Yew Tree Farm

Ancestry, the genealogy website, is offering free access during this Easter “break” and I put that in inverted commas as it seems just like any other day. Anyhow, I thought I would do a bit of research on the history of a property rather than my family history. I found that it’s not that easy.

Yew Tree Farm

Trawling my photo archive, I found this ruin that I came across in May 2015 during some downtime during a children’s residential weekend. It’s at Hury in Baldersdale, just west of Barnard Castle and south Middleton-in-Teesdale.

I remember talking to the farmer who said this was an old coaching inn on the packhorse route from Barnard Castle to Brough. I guessed at the time that the pitch of the gable would indicate that the roof was thatched, presumably with heather.

The first stop was the old O.S. maps. The building is clearly marked on the 1854 edition but on the 1912 it is named as ‘Yew Tree’. Brilliant, would that be the name of the inn? Interestingly, the 1854 map does indicate an inn, ‘The Half Moon Inn’, but in Hury 400 yards away while on the 1912 it has become the ‘Hare and Hounds Inn’. In 2015, I recall seeing no pub in the hamlet.

The other thing I picked up fairly quickly was a FaceBook comment that the farm of Yew Tree was abandoned when the Hury Reservoir was completed in 1892.

So to Ancestry. I actually found it not easy to research the history of a particular property, but I only spent an hour or so on it so I may be missing a trick. I did find that in the 1911 Census, Yew Tree was occupied by John Bell, a farmer aged 35. Although he was listed as married there doesn’t appear to anyone else living with him. Perhaps he was an itinerant shepherd dossing down there for the lambing season, the date for the 1911 Census was after all 2nd April.

Yew Tree Farm

So it seems that the building wasn’t in fact fully abandoned when the reservoir was built in 1892. Indeed on the 8th January 1902, the Teesdale Mercury carried an advertisement for the letting of Yew Tree which they describe as a ‘Small farm‘ comprising ‘dwelling house, outbuildings, and 16 acres‘.

Google then came up with several genealogy websites, which I have made no attempt to corroborate.

During the 1860s/70s, Thomas and Martha Kipling lived at Yew Tree with many children are listed as being born there:

Elizabeth 1863
James 1870
William 1873
Martha Ann 1875
Frederick 1877 (he died at just six months)

(See also here and here).

Another genealogy lists William Bayles Hauxwell as having been born at Yew Tree in 1896 (again after the building of the reservoir) to James and Elizabeth Hauxwell (although the same webpage also gives his birthplace as Sleetburn in Co. Durham). William was the father of Hannah Hauxwell, who became a ‘star’ in the ITV documentary ‘Too Long a Winter’ in the 1970s and who lived further up the valley.

So not a mystery today but an interesting diversion nevertheless during the lockdown.

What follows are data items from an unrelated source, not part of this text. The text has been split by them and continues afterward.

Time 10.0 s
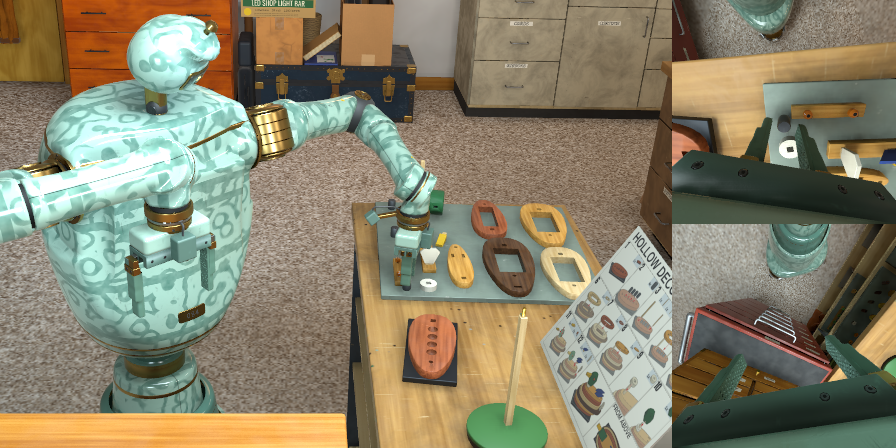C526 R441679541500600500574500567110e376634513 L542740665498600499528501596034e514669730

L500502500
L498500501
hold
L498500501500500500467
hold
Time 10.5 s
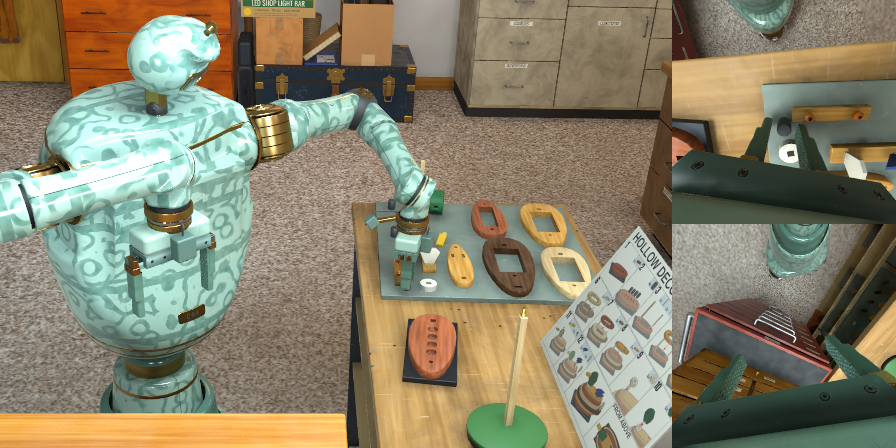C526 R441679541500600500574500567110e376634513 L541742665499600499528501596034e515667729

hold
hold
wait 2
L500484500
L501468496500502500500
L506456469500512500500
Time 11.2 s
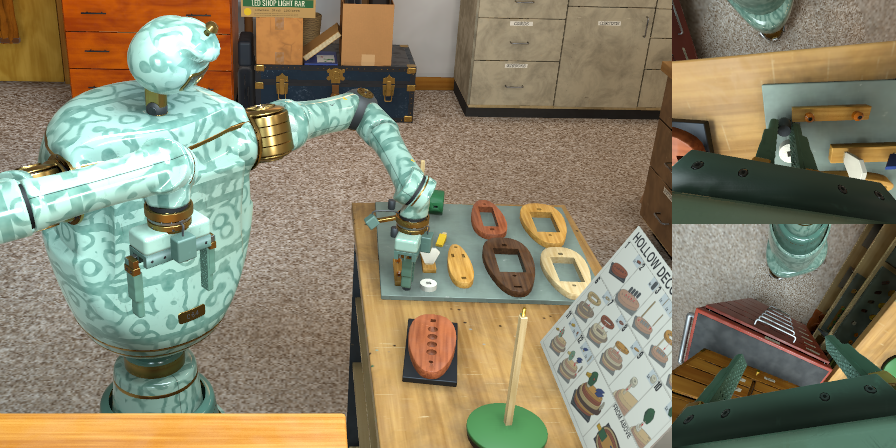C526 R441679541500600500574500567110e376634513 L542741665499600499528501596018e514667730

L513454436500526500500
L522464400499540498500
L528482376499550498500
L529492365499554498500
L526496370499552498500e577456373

6 Replies to “Yew Tree Farm”

  1. Ho interesting. My grandma was evacuated to Hury from Hartlepool with her mother and siblings during the 2nd world war. We thought they stayed in a building that used to be an inn, but this building would appear to be derelict before WW2?
    We were at Hury today but didn’t notice this building.

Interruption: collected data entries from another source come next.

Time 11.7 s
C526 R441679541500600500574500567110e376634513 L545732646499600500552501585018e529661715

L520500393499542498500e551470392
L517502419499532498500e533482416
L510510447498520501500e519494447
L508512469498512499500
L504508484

  2. It’s not accessible by road. You have to use the Public Footpath.

    It wouldn’t surprise me if it was still occupied in the 1940s. More research needed.

  3. My uncle John Bell of East Park, Bishop Auckland always said that his family came from Hury but moved after the reservoir was built. This wouldn’t be him but it could be his father who married into the Parr family.

  4. So good to be able to download this photo
    My Great Grandfather is James Kipling who was born at Yew Tree (I have his birth certificate) James immigrated to New Zealand in 1912 and his wife Martha followed with the children 2 years later. As I am currently researching and composing our family tree this photo is of great value.
    it would be interesting to find any further information and whether the Kipling family actually owned the farm and building?

  5. I’ve had an email from Susan Elliott who has kindly provided more information of the Bell family:

    “John Bell married my great grandmothers sister Sarah Jane Gardiner who was from St John’s Chapel in Weardale. She was born at at a house called Sunnybrow on the road between Four Lane ends nr East Blackdene and Westgate (Detached house on it’s own on the the right hand side of the road almost opposite the track down to Frogg Hall, not far from Weardale racing)

    “On the 1911 census John’s wife Sarah Bell and child , John William Gardiner, are living at Sunnybrow with Sarah’s mother , Mary Ann Gardiner . I presumed that he had gone to help his family during lambing season. If I remember correctly, his mother Ann was a widow by then and living in Middleton In Teesdale with her decorator son and 2 daughters who weren’t working.”